Naar aanleiding van deze mededeling heeft het Uwv de gezondheidstoestand van appellant herbeoordeeld. Bij besluit van 18 november 2013, gehandhaafd bij beslissing op bezwaar van 9 april 2014 (bestreden besluit), heeft het Uwv onder toepassing van artikel 43a van de WAO geweigerd appellant een WAO-uitkering toe te kennen. Volgens het Uwv is bij appellant na 4 juni 2011 geen sprake geweest van een toename van arbeidsbeperkingen als bedoeld in dit artikel.
2. Bij de aangevallen uitspraak heeft de rechtbank het beroep van appellant tegen het bestreden besluit ongegrond verklaard.
3.1.
In hoger beroep heeft appellant aangevoerd dat zijn gesteldheid sinds 4 juni 2011 is verslechterd. Hij is meerdere malen geopereerd. Voorts heeft appellant een hartaanval gehad. Ten slotte heeft hij betoogd dat zijn gehoorvermogen ernstig is verminderd. Appellant heeft verzocht om een onafhankelijk medisch deskundige te benoemen.
3.2.
Het Uwv heeft verzocht de aangevallen uitspraak te bevestigen.

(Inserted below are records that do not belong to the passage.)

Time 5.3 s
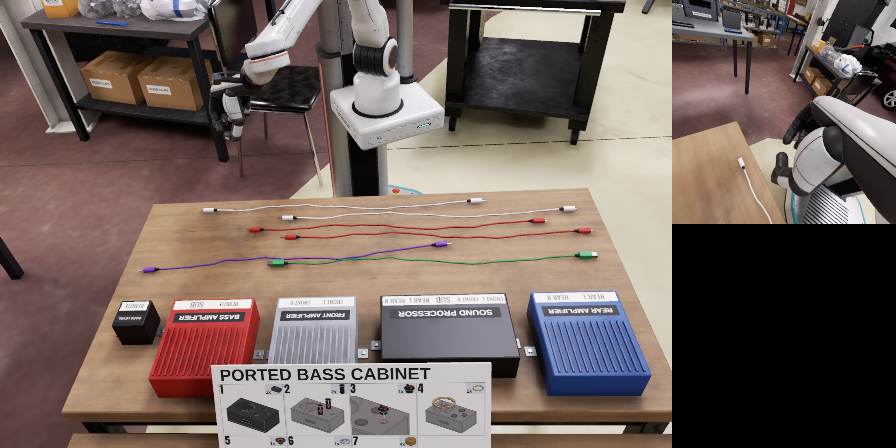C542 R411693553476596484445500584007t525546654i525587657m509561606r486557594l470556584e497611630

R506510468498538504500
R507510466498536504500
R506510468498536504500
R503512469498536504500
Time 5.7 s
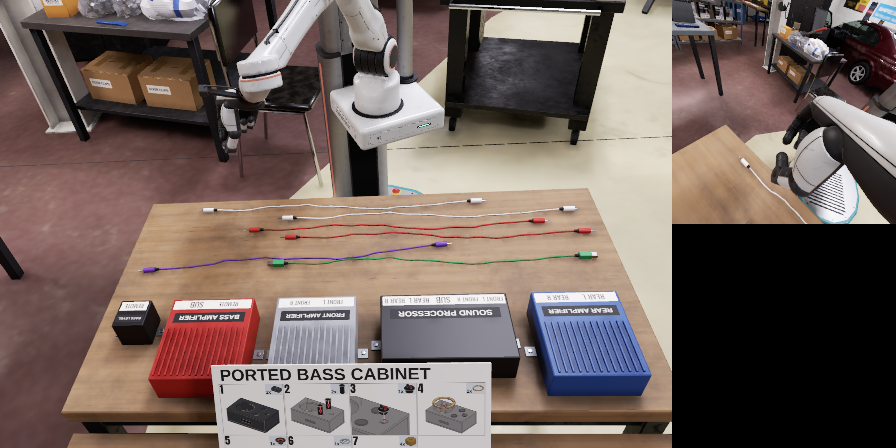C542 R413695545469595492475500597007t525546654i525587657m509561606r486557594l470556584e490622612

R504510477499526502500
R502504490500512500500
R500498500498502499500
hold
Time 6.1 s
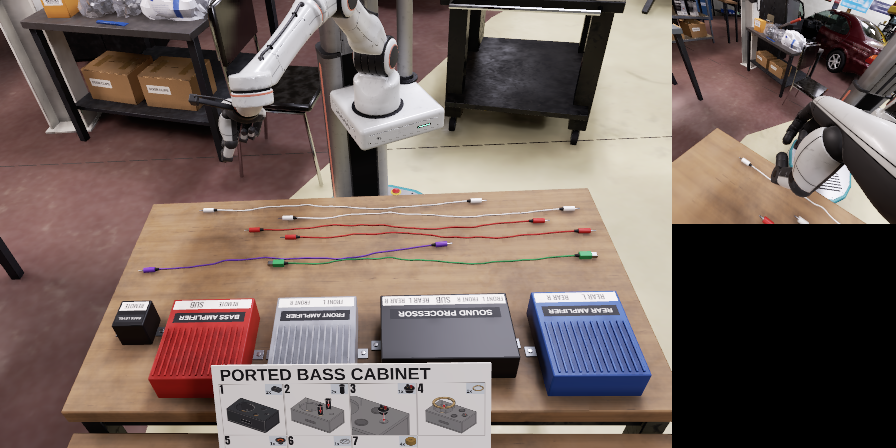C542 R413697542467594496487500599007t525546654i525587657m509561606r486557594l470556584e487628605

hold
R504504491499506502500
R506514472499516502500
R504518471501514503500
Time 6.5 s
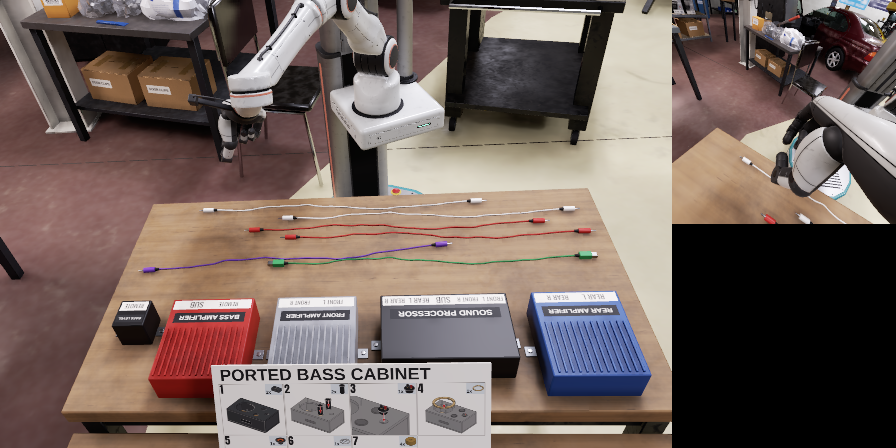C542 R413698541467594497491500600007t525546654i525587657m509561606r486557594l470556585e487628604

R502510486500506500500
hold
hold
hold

4. Het oordeel van de Raad over de aangevallen uitspraak.
4.1.
Op grond van artikel 43a, eerste lid, van de WAO kan, kort gezegd, een betrokkene aanspraak maken op toekenning van een WAO-uitkering na een wachttijd van vier weken, indien hij binnen vijf jaar na intrekking van een WAO-uitkering arbeidsongeschikt wordt en deze arbeidsongeschiktheid voortkomt uit dezelfde ziekteoorzaak als de arbeidsongeschiktheid ter zake waarvan de ingetrokken uitkering werd genoten.
4.2.
Met juistheid heeft de rechtbank, onder verwijzing naar de rapporten van de verzekeringsartsen van het Uwv, geoordeeld dat het Uwv terecht heeft besloten dat appellant niet in aanmerking komt voor toekenning van een WAO-uitkering op grond van artikel 43a van de WAO. In de verzekeringsgeneeskundige rapporten is inzichtelijk en overtuigend gemotiveerd dat de arbeidsbeperkingen van appellant na 4 juni 2011 niet zijn toegenomen. Volgens de verzekeringsartsen is appellant, onveranderd ten opzichte van de beoordeling in 2011, aangewezen op rugsparend en niet te stresserend werk in verband met een dysthyme stoornis, een somatoforme pijnstoornis en restklachten na een herniaoperatie in november 2008. Volgens de verzekeringsartsen blijkt uit het onderzoek van de Duitse arts A. Töneböhn, die appellant op verzoek van het Uwv heeft onderzocht, noch uit de overige beschikbare medische gegevens, waaronder begrepen een ruime hoeveelheid medische informatie afkomstig van de appellant behandelend specialisten, dat de beperkingen van appellant als gevolg van deze klachten sinds 4 juni 2011 zijn toegenomen. Voorts hebben de nieuwe klachten die appellant heeft gekregen na 4 juni 2011, te weten het hartinfarct in november 2013, de heupklachten en de gehoorproblemen, volgens de verzekeringsarts bezwaar en beroep geen oorzakelijk verband met de al bekende diagnostiek. Volgens deze arts staat het hartinfarct niet in relatie tot de psychische klachten van appellant. De nieuwe klachten kunnen dan ook niet worden meegewogen bij deze beoordeling. Met de rechtbank wordt geen aanleiding gezien voor twijfel aan deze inzichtelijk en overtuigend onderbouwde conclusie van de verzekeringsarts bezwaar en beroep. Hetgeen appellant in hoger beroep heeft aangevoerd, biedt geen aanknopingspunten voor een ander oordeel. Appellant heeft in hoger beroep geen objectief medische gegevens overgelegd die zijn standpunt onderbouwen dat de aard en omvang van zijn beperkingen na 4 juni 2011 onjuist zijn vastgesteld door het Uwv. Er bestaat dan ook geen aanleiding om een onafhankelijk medisch deskundige te benoemen.
4.3.
Gezien hetgeen in 4.2 is overwogen, slaagt het hoger beroep niet. De aangevallen uitspraak moet worden bevestigd.
5. Voor een veroordeling in de proceskosten bestaat geen aanleiding.

BESLISSING

De Centrale Raad van Beroep bevestigt de aangevallen uitspraak.
Deze uitspraak is gedaan door P.H. Banda, in tegenwoordigheid van D. van Wijk als griffier. De beslissing is uitgesproken in het openbaar op 21 december 2015.